Abstract

The study examines the performance of defensive stocks during market downturns in the Indian stock market. The research focuses on the period from January 2000 to December 2023. In this study selected stocks from the Fast-Moving Consumer Goods (FMCG) sector (HUL, ITC, Britannia Industries) and Pharma sector (Sun Pharmaceuticals Industries, Dr Reddy Laboratories and Cipla) have been taken into consideration. Five key metrics are covered to assess the stock’s performance: Stock return, Correlation, Beta Compound Annual Growth Rate (CAGR), and Dividend yield. For stock return a comparison is made between stock market return and selected stock return, also the average return of each stock is calculated and compared with the average market return during market downturns.
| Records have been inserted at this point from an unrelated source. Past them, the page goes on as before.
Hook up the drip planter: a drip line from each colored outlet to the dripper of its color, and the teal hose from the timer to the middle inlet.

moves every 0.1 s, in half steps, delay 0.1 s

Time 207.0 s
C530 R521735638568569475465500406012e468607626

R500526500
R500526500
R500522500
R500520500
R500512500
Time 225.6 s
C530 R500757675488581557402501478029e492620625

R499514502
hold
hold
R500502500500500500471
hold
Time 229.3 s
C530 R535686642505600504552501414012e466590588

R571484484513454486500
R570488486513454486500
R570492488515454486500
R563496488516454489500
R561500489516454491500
Correlation has been used to understand if there is a relationship between stock returns and nifty returns. Beta has been used to understand the sensitivity of the stock in relation to the market and Compound Annual Growth Rate has been used to analyze the long-term stability of each stock. The average dividend yield is calculated to understand the extra return that an investor can get on his investments on top of capital gain. The study findings revealed that incorporating stocks from the Fast-Moving Consumer Goods (FMCG) and Pharmaceutical (Pharma) sectors protects investors against market downturns, Additionally, the research highlights the long-term stability of returns associated with defensive stocks, making them a valuable component for investors seeking portfolio diversification and a buffer against market fluctuations. Keywords: Defensive Stocks, Market Downturns, Stock Market Return, Beta, CAGR, FMCG, Pharma.